Detection Methods for CVE-2025-27720
Indicators of Compromise
- Unencrypted HTTP traffic containing authentication parameters to the Osirix MD Web Portal
- Unusual login patterns or access from unexpected IP addresses
- Multiple failed authentication attempts followed by successful logins from different source IPs
- Network traffic analysis revealing credential data in plaintext
Detection Strategies
- Monitor network traffic for unencrypted HTTP requests to the Osirix MD Web Portal containing credential parameters
- Implement network intrusion detection systems (IDS) with rules to alert on cleartext credential transmission
- Review authentication logs for anomalous login patterns that may indicate credential theft
- Deploy SSL/TLS inspection to identify any unencrypted authentication traffic within the network
Monitoring Recommendations
- Enable comprehensive logging on the Osirix MD Web Portal and forward logs to a SIEM solution
- Monitor for authentication events from unusual geographic locations or IP ranges
- Implement network traffic analysis to detect potential man-in-the-middle attack indicators
- Review access patterns to medical imaging data for unauthorized access attempts
How to Mitigate CVE-2025-27720
Immediate Actions Required
- Contact Pixmeo through their official contact page to inquire about available patches or updates
- Implement network segmentation to isolate the Osirix MD Web Portal from untrusted network segments
- Deploy a reverse proxy with TLS termination to encrypt traffic to the Web Portal
- Review the CISA ICS Medical Advisory for additional guidance
- Audit access logs to identify any potential unauthorized access
Patch Information
Organizations should consult the CISA ICS Medical Advisory (ICSMA-25-128-01) for the latest patch information and vendor guidance.
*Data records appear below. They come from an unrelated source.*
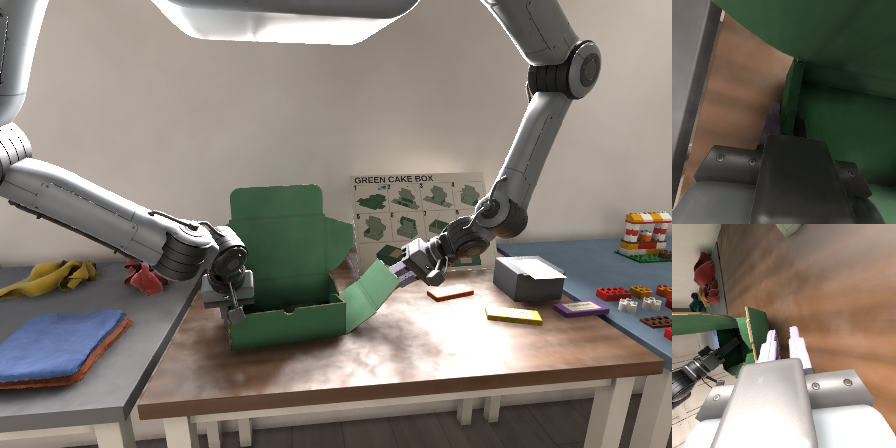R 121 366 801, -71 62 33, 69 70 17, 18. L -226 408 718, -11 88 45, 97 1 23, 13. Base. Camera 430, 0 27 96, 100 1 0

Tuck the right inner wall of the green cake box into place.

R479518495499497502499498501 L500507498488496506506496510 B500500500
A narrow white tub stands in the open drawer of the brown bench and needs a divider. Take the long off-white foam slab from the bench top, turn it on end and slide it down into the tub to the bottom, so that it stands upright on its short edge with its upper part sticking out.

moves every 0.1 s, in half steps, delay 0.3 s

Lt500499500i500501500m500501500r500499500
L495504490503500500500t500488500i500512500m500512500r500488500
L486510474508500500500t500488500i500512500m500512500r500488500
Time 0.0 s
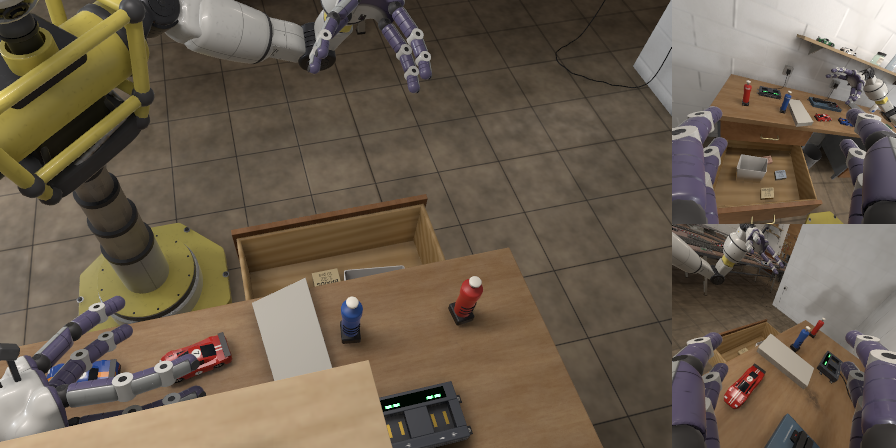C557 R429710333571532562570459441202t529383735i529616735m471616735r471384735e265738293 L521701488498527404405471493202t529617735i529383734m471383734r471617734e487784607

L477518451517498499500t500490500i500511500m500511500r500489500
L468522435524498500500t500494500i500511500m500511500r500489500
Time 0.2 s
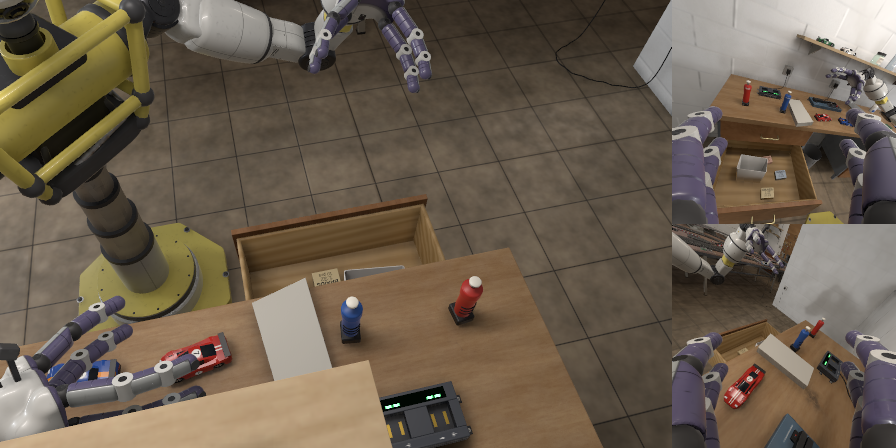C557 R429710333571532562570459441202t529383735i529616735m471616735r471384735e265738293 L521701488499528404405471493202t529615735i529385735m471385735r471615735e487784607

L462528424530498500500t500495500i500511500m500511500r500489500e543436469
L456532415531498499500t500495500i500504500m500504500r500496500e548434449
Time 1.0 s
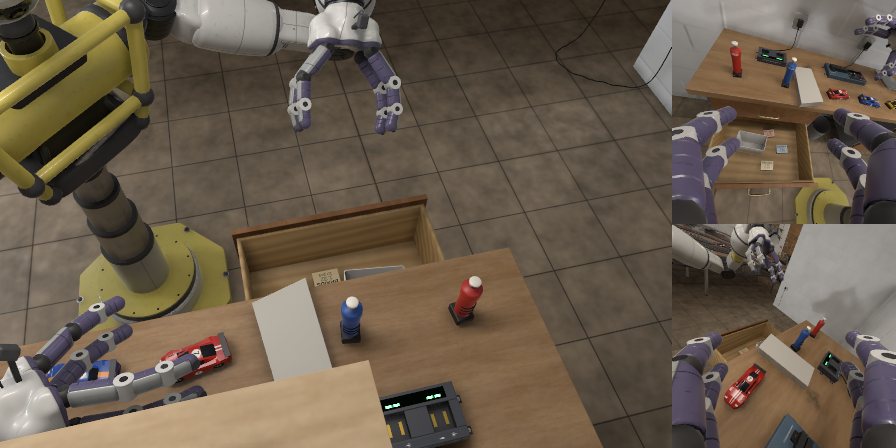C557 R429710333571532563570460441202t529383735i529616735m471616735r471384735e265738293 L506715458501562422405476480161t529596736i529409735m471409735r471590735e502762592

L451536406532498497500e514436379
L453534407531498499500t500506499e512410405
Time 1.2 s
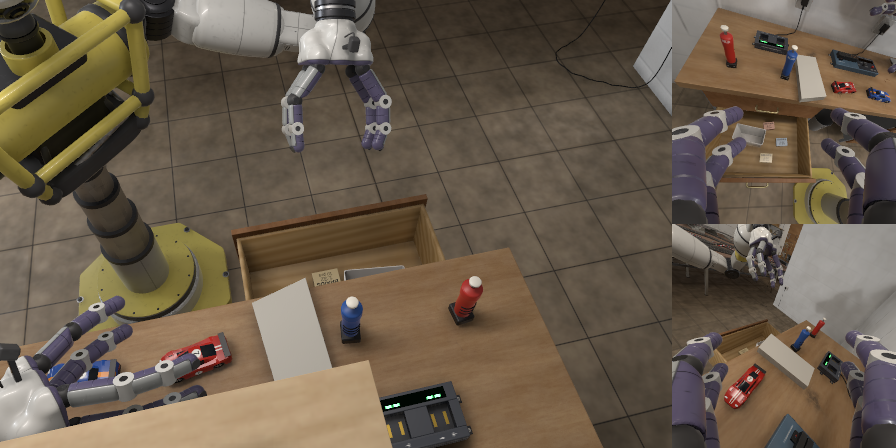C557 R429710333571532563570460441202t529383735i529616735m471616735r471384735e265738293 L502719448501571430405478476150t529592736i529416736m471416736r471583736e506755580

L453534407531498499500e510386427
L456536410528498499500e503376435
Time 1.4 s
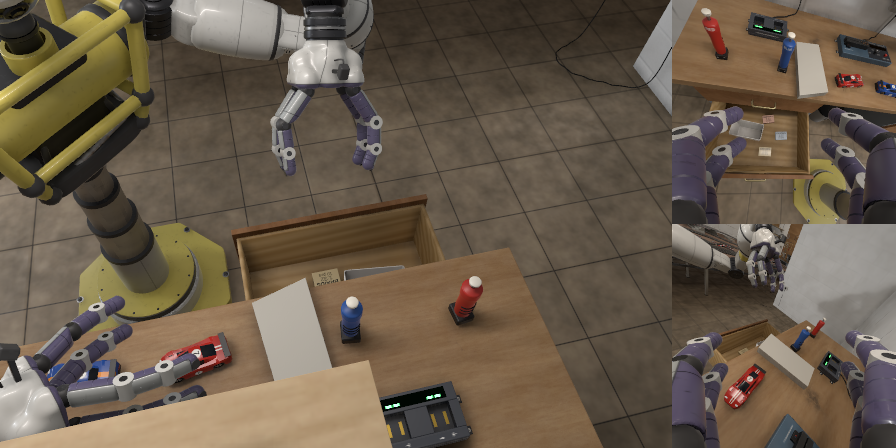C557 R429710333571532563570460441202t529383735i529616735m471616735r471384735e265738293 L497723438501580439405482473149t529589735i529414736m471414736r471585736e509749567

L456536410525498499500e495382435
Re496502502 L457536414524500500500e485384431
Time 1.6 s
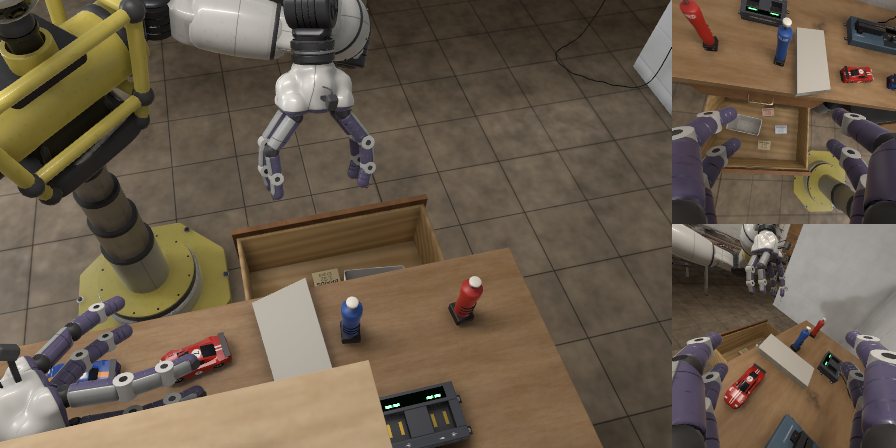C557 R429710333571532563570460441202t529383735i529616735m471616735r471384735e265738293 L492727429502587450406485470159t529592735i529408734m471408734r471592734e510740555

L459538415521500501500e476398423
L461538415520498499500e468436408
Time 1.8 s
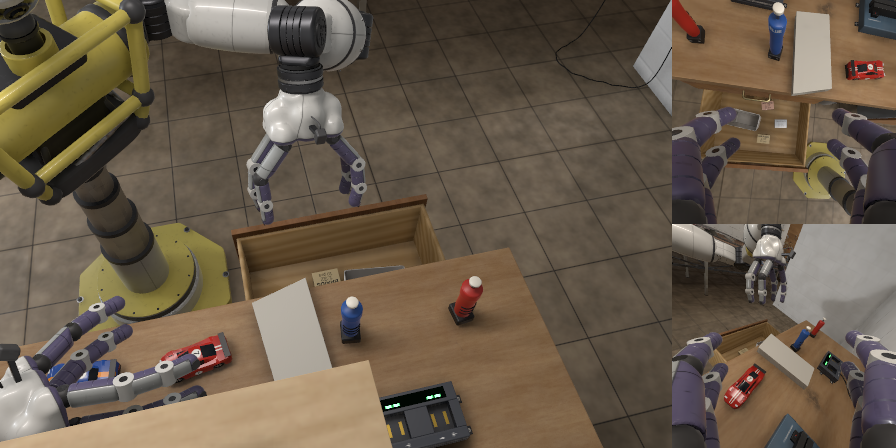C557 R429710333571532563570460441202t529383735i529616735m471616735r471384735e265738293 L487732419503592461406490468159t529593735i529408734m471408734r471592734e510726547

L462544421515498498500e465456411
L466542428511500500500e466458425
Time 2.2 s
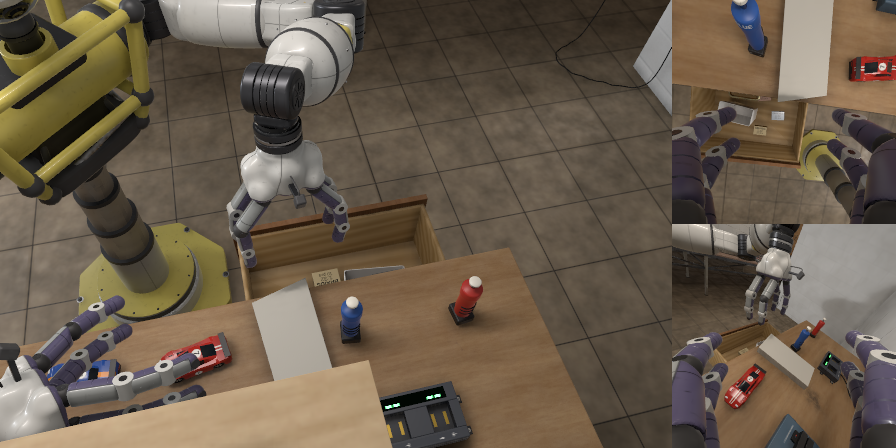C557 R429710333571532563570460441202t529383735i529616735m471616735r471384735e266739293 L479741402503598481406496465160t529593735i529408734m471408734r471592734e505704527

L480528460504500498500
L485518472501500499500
Contact Pixmeo directly through their official channels to obtain security updates. Additional product information is available on the Osirix MD product page.
Workarounds
- Deploy the Osirix MD Web Portal behind a TLS-terminating reverse proxy (e.g., nginx, Apache, or a web application firewall) to encrypt all client communications
- Implement strict network access controls limiting access to the Web Portal to trusted IP ranges only
- Use VPN connections for remote access to the Web Portal to provide an encrypted tunnel
- Enable monitoring and alerting for any unencrypted authentication attempts
- Consider temporarily disabling Web Portal access if the risk is deemed unacceptable until a proper fix is available
# Example nginx reverse proxy configuration with TLS
# Place this configuration in front of the Osirix MD Web Portal
server {
listen 443 ssl;
server_name osirix-portal.example.com;
ssl_certificate /etc/nginx/ssl/osirix-portal.crt;
ssl_certificate_key /etc/nginx/ssl/osirix-portal.key;
ssl_protocols TLSv1.2 TLSv1.3;
ssl_ciphers HIGH:!aNULL:!MD5;
location / {
proxy_pass http://internal-osirix-portal:80;
proxy_set_header Host $host;
proxy_set_header X-Real-IP $remote_addr;
proxy_set_header X-Forwarded-Proto https;
}
}
# Redirect HTTP to HTTPS
server {
listen 80;
server_name osirix-portal.example.com;
return 301 https://$server_name$request_uri;
}
Disclaimer: This content was generated using AI. While we strive for accuracy, please verify critical information with official sources.